Hey Douglas son dönemin popüler müzik projelerinden biri. Ağırlıklı olarak 70’lerde yapılmış, Anadolu-pop şemsiyesi altında toplanmış funk, psikedelik ve rock şarkılarını bozup miksleyerek halk arasında ‘’edit’lemek’’ olarak bilinen yöntemle yeniden üretilen, adeta büyüklere saygı kuşağının elektronik müzikle ifade edilmiş hali Hey! Douglas.

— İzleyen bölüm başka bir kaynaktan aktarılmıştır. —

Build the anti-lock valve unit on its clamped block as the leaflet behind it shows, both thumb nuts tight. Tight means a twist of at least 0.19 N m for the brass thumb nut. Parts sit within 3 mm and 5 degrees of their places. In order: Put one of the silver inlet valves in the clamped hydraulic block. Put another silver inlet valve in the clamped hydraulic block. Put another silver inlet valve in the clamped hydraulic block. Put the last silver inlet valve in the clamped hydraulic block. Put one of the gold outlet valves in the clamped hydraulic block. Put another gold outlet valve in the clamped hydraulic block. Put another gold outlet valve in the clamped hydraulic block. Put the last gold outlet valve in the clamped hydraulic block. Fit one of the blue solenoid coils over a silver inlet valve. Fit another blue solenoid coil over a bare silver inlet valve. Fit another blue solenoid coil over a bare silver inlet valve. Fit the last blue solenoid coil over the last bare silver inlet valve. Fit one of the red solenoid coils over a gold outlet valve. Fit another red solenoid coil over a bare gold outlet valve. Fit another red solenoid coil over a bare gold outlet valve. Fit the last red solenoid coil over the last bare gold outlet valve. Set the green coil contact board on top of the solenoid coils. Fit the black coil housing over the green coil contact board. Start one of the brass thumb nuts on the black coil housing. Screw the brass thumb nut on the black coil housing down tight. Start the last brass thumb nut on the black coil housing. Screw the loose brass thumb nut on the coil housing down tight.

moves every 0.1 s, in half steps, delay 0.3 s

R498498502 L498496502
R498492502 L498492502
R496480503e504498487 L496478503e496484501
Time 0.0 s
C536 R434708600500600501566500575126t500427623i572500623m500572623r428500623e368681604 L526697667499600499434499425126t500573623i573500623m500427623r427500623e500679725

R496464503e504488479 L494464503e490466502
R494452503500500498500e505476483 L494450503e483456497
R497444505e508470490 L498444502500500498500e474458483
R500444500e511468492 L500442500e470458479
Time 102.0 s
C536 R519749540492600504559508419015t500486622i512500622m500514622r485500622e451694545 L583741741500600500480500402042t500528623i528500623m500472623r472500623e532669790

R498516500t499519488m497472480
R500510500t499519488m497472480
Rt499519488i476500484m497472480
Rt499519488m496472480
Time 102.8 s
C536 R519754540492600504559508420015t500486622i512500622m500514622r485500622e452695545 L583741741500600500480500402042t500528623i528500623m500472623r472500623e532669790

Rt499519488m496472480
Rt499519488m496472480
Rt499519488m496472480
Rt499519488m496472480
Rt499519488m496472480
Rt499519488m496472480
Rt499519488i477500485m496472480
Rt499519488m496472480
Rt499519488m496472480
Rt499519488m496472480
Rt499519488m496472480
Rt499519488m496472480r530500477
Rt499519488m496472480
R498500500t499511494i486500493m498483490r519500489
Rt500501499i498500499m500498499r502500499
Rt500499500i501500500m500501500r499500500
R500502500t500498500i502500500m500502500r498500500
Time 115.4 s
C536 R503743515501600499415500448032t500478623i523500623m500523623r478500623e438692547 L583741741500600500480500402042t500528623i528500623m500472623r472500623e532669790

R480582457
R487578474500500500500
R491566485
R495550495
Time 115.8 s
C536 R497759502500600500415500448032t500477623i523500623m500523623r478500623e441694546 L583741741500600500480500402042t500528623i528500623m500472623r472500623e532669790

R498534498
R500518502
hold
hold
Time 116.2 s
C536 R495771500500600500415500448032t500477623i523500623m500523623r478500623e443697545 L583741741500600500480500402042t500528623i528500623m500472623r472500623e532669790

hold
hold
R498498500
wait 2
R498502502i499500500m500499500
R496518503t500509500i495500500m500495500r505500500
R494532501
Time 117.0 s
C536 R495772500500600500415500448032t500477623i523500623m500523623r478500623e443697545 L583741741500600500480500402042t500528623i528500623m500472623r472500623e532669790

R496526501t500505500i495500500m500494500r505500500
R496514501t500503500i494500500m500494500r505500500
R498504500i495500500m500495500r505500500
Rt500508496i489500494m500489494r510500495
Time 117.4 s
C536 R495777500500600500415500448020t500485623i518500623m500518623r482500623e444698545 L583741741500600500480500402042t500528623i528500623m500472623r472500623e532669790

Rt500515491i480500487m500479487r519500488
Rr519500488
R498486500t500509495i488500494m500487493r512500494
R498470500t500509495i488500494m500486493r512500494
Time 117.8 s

Türkiye’de özellikle 1970’li yıllarda yapılmış müzikler, son birkaç yıldır sadece burada büyümüş olanların değil dünyanın farklı yerlerinden farklı motivasyonlar içeren çalışmalar için de heyecan verici bir kaynak. Nasıl oldu da böyle oldu diyenler için özetleyelim: Türkiye’de bu döneme dek doğu ve batının keskin bir çizgiyle ayrıldığı popüler müzikler artık kendi tarihini ve kültürel zenginliklerini de müziğe karıştırmaya başladı. Giderek artan rock ve pop grupları doğu ve batılı enstrümanlarını ilk defa bu dönemde birlikte kullandı, ilk defa bu dönemde halk şiirlerini bu müziklerde besteledi, Anadolu’nun acı, karmaşık ve ‘’zengin’’ kültürel katmanlarıyla yoğurdu ve ortaya epey özgün bir ruh çıktı. İşte özellikle son 15 senedir bu tarih bir hazine gibi görülüyor. Ankaralı prodüktör VEYasin de bu artık pek gizlisi saklısı kalmayan leb-i deryayı keşfedenler silsilesinin son halkası. Kendisi, Hey Douglas mahlasıyla topladığı bu”eski” müzikleri bir cerrah dikkatiyle kesip biçiyor ve günümüz teknolojisiyle cilalayarak yeniden üretiyor. Yaptığı müziği de “ortaya bu Frankenstein çıktı” şeklinde özetliyor.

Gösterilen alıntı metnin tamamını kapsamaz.